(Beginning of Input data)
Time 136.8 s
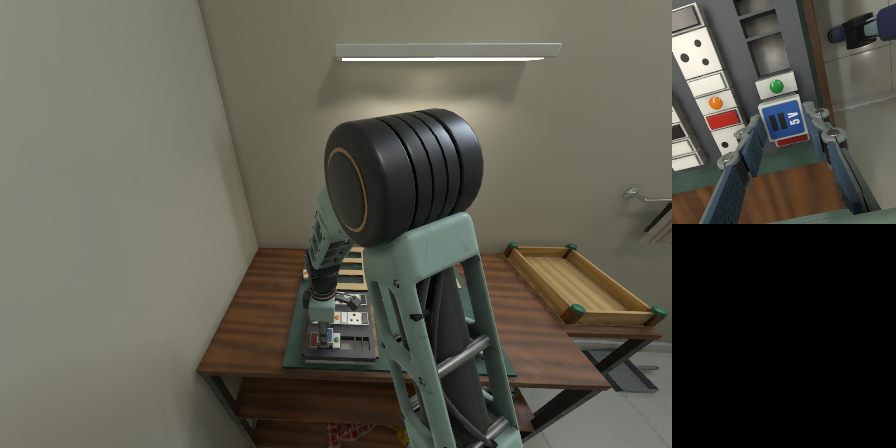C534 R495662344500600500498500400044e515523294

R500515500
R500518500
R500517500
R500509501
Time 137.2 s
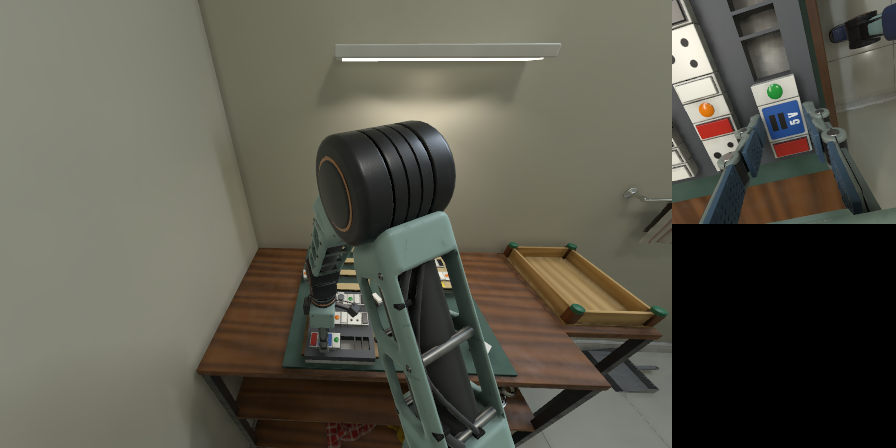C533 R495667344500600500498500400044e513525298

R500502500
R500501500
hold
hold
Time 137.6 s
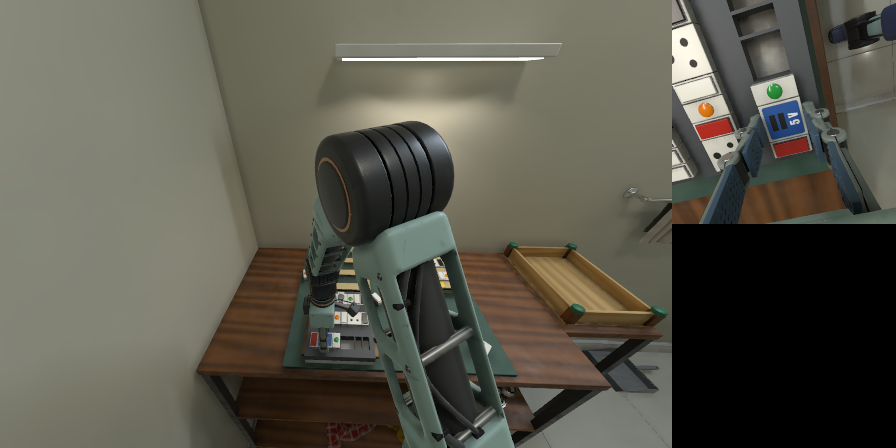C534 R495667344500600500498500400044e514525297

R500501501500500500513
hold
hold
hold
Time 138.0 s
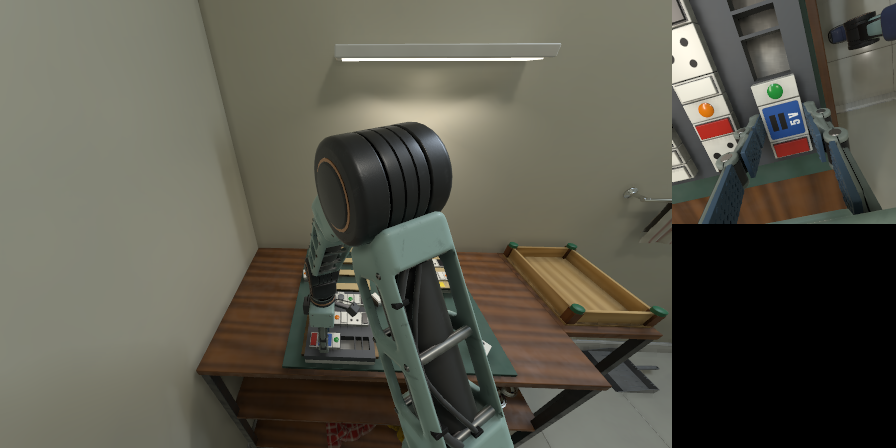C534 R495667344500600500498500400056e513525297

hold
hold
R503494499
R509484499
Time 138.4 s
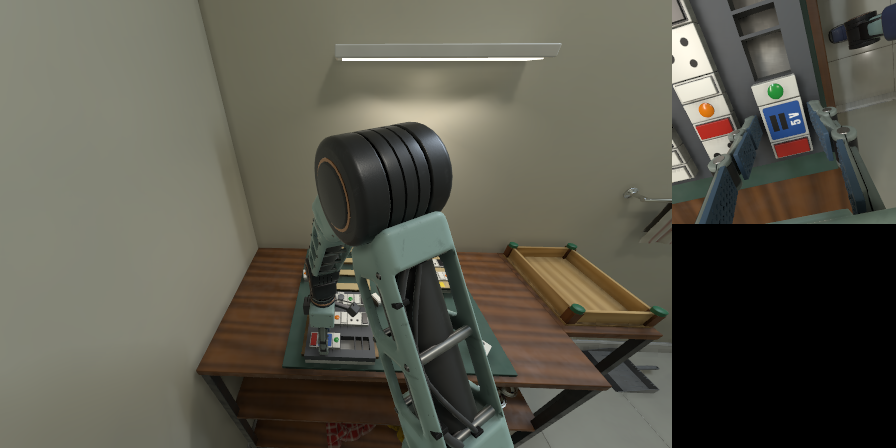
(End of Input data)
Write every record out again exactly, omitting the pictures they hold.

Time 136.8 s
C534 R495662344500600500498500400044e515523294

R500515500
R500518500
R500517500
R500509501
Time 137.2 s
C533 R495667344500600500498500400044e513525298

R500502500
R500501500
hold
hold
Time 137.6 s
C534 R495667344500600500498500400044e514525297

R500501501500500500513
hold
hold
hold
Time 138.0 s
C534 R495667344500600500498500400056e513525297

hold
hold
R503494499
R509484499
Time 138.4 s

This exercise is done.